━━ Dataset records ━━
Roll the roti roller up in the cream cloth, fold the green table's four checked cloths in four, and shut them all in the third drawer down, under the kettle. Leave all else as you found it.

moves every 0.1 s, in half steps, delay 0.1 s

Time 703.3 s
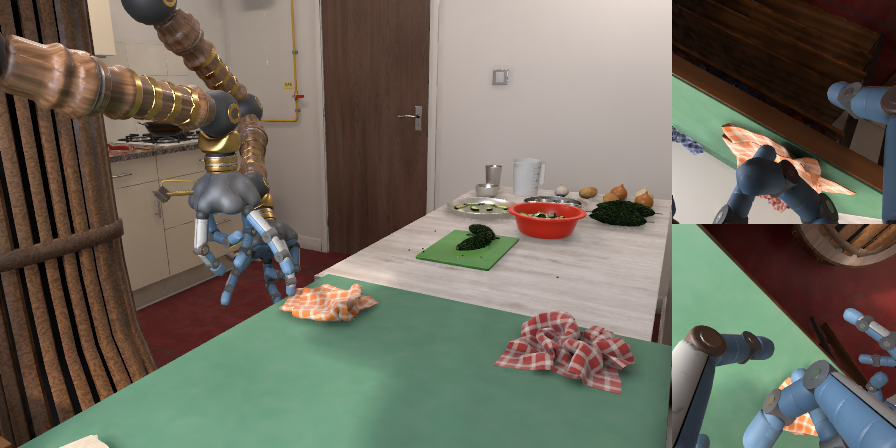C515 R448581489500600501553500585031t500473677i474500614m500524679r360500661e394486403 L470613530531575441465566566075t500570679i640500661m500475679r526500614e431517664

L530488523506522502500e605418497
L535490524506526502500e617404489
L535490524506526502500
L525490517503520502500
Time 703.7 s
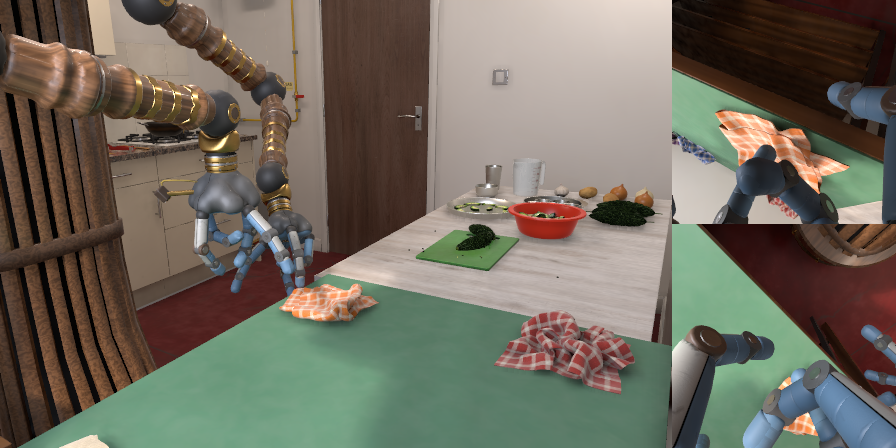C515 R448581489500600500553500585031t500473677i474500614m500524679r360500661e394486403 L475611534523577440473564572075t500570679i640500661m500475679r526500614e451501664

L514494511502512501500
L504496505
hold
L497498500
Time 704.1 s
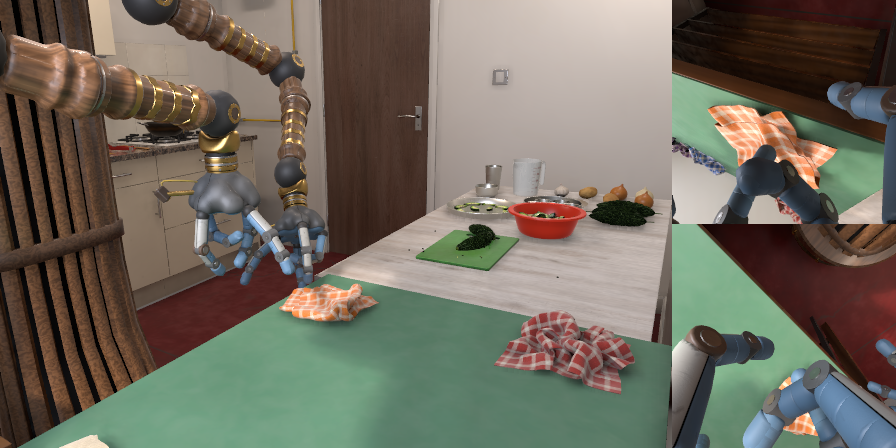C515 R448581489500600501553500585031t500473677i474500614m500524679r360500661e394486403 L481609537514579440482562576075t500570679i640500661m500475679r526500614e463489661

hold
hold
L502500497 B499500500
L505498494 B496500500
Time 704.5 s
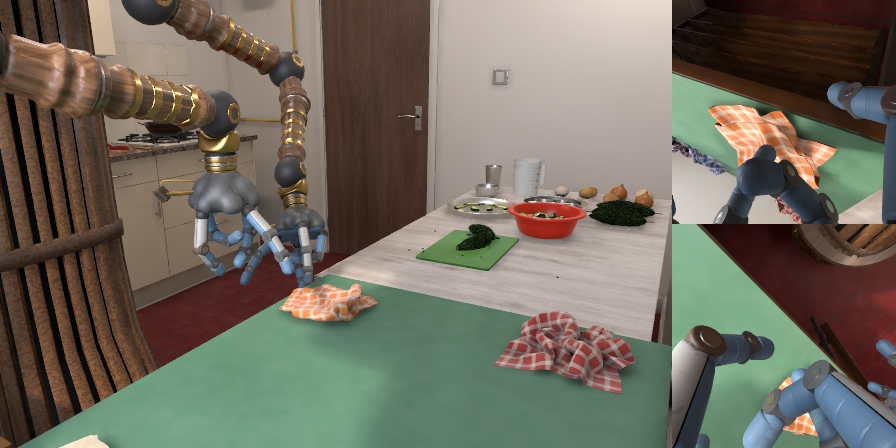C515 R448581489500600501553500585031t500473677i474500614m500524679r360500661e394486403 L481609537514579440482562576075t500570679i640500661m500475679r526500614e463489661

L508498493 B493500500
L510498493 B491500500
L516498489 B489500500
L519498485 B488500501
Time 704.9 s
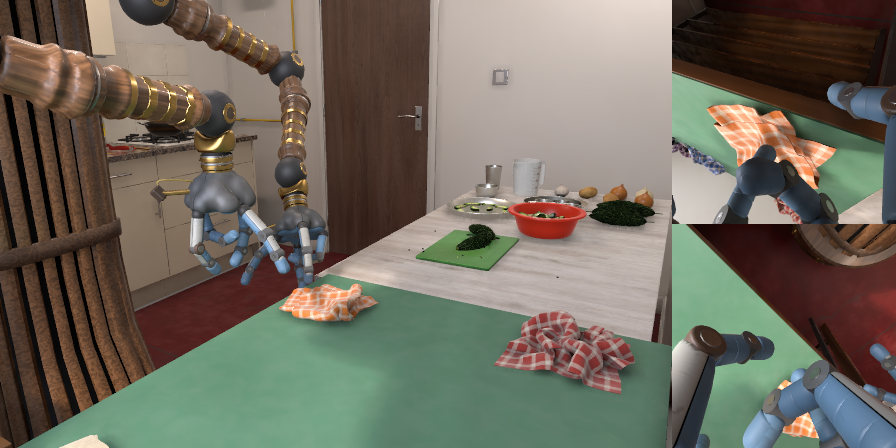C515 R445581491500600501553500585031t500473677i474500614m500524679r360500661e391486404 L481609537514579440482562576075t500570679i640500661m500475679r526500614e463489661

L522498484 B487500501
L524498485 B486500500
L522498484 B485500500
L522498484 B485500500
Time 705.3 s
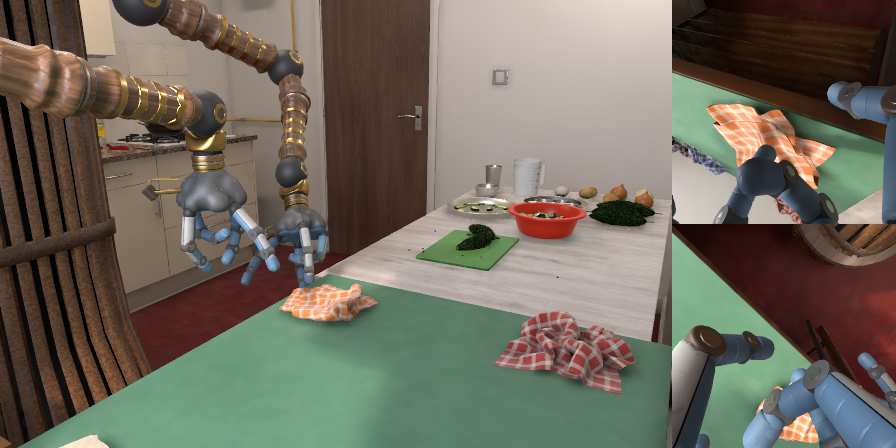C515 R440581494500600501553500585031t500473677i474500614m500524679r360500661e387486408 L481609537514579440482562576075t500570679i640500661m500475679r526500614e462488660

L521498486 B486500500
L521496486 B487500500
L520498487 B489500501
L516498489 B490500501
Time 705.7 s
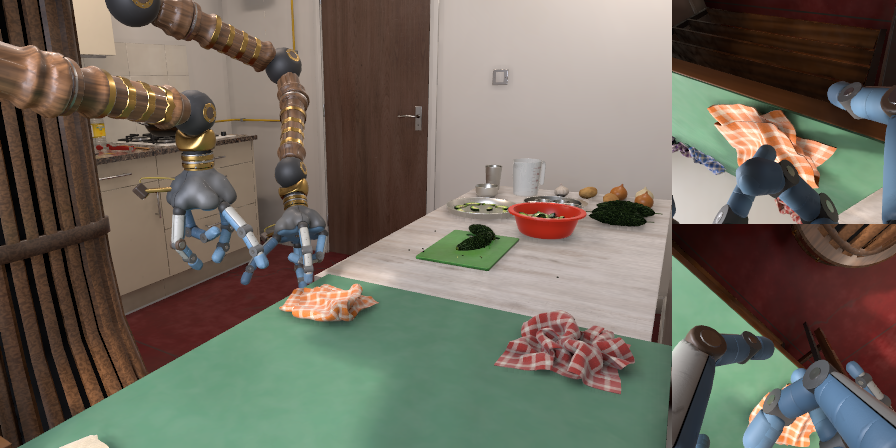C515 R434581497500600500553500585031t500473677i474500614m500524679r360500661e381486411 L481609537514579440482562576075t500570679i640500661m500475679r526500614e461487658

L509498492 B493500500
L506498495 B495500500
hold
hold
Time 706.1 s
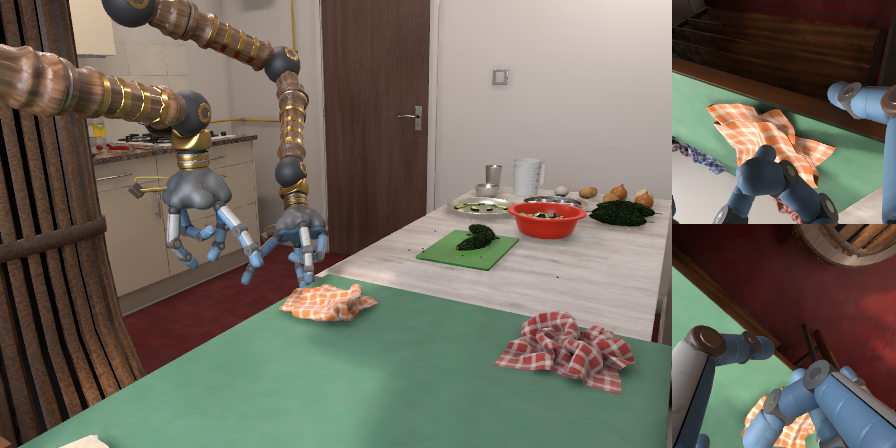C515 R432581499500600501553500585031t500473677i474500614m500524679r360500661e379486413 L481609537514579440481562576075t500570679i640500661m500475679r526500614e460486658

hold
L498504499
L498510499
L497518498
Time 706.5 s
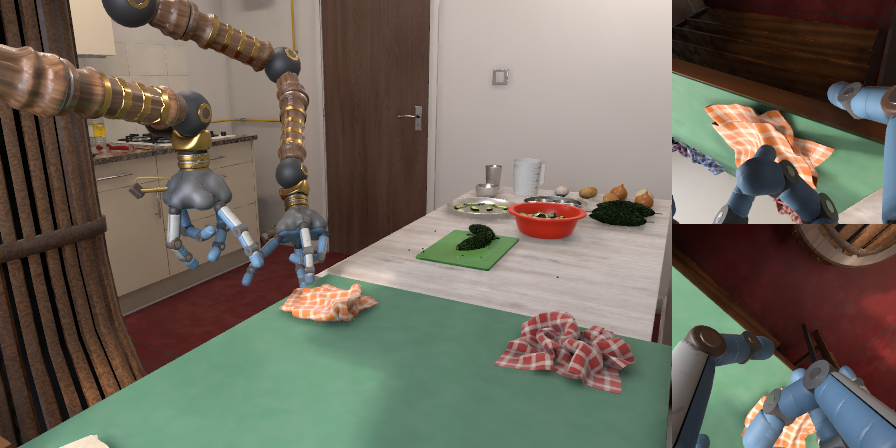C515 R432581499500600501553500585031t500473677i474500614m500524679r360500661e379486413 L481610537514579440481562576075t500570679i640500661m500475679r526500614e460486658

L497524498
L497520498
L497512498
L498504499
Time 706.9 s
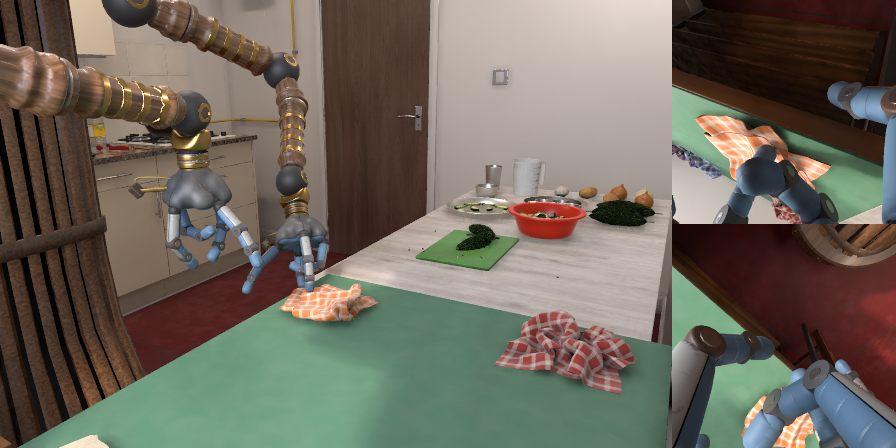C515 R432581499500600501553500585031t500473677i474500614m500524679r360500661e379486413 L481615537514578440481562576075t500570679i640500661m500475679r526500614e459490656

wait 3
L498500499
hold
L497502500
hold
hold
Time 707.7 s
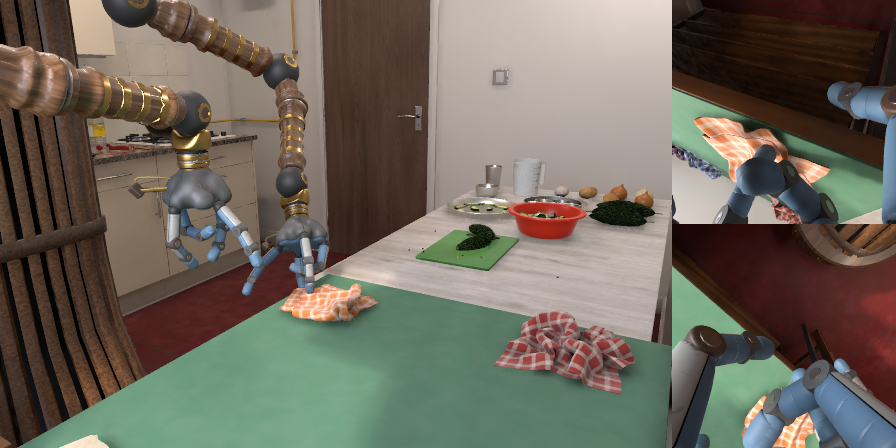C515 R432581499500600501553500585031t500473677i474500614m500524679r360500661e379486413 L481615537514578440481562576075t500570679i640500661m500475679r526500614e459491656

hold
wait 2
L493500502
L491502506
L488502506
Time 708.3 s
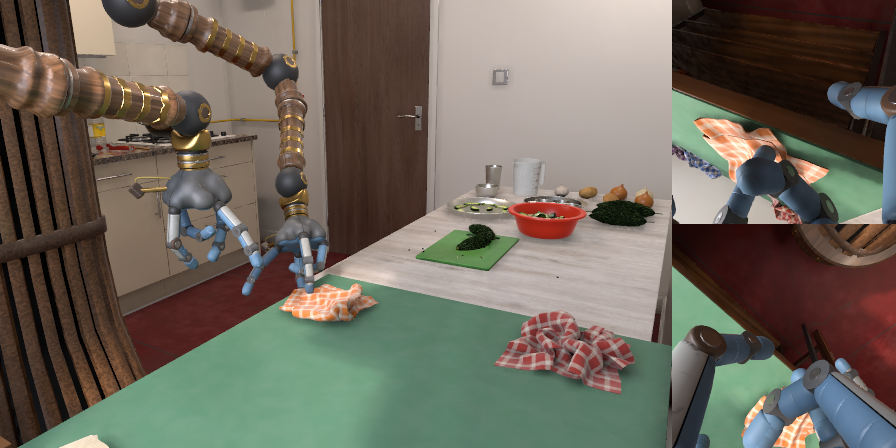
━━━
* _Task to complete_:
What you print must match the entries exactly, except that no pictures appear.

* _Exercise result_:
Roll the roti roller up in the cream cloth, fold the green table's four checked cloths in four, and shut them all in the third drawer down, under the kettle. Leave all else as you found it.

moves every 0.1 s, in half steps, delay 0.1 s

Time 703.3 s
C515 R448581489500600501553500585031t500473677i474500614m500524679r360500661e394486403 L470613530531575441465566566075t500570679i640500661m500475679r526500614e431517664

L530488523506522502500e605418497
L535490524506526502500e617404489
L535490524506526502500
L525490517503520502500
Time 703.7 s
C515 R448581489500600500553500585031t500473677i474500614m500524679r360500661e394486403 L475611534523577440473564572075t500570679i640500661m500475679r526500614e451501664

L514494511502512501500
L504496505
hold
L497498500
Time 704.1 s
C515 R448581489500600501553500585031t500473677i474500614m500524679r360500661e394486403 L481609537514579440482562576075t500570679i640500661m500475679r526500614e463489661

hold
hold
L502500497 B499500500
L505498494 B496500500
Time 704.5 s
C515 R448581489500600501553500585031t500473677i474500614m500524679r360500661e394486403 L481609537514579440482562576075t500570679i640500661m500475679r526500614e463489661

L508498493 B493500500
L510498493 B491500500
L516498489 B489500500
L519498485 B488500501
Time 704.9 s
C515 R445581491500600501553500585031t500473677i474500614m500524679r360500661e391486404 L481609537514579440482562576075t500570679i640500661m500475679r526500614e463489661

L522498484 B487500501
L524498485 B486500500
L522498484 B485500500
L522498484 B485500500
Time 705.3 s
C515 R440581494500600501553500585031t500473677i474500614m500524679r360500661e387486408 L481609537514579440482562576075t500570679i640500661m500475679r526500614e462488660

L521498486 B486500500
L521496486 B487500500
L520498487 B489500501
L516498489 B490500501
Time 705.7 s
C515 R434581497500600500553500585031t500473677i474500614m500524679r360500661e381486411 L481609537514579440482562576075t500570679i640500661m500475679r526500614e461487658

L509498492 B493500500
L506498495 B495500500
hold
hold
Time 706.1 s
C515 R432581499500600501553500585031t500473677i474500614m500524679r360500661e379486413 L481609537514579440481562576075t500570679i640500661m500475679r526500614e460486658

hold
L498504499
L498510499
L497518498
Time 706.5 s
C515 R432581499500600501553500585031t500473677i474500614m500524679r360500661e379486413 L481610537514579440481562576075t500570679i640500661m500475679r526500614e460486658

L497524498
L497520498
L497512498
L498504499
Time 706.9 s
C515 R432581499500600501553500585031t500473677i474500614m500524679r360500661e379486413 L481615537514578440481562576075t500570679i640500661m500475679r526500614e459490656

wait 3
L498500499
hold
L497502500
hold
hold
Time 707.7 s
C515 R432581499500600501553500585031t500473677i474500614m500524679r360500661e379486413 L481615537514578440481562576075t500570679i640500661m500475679r526500614e459491656

hold
wait 2
L493500502
L491502506
L488502506
Time 708.3 s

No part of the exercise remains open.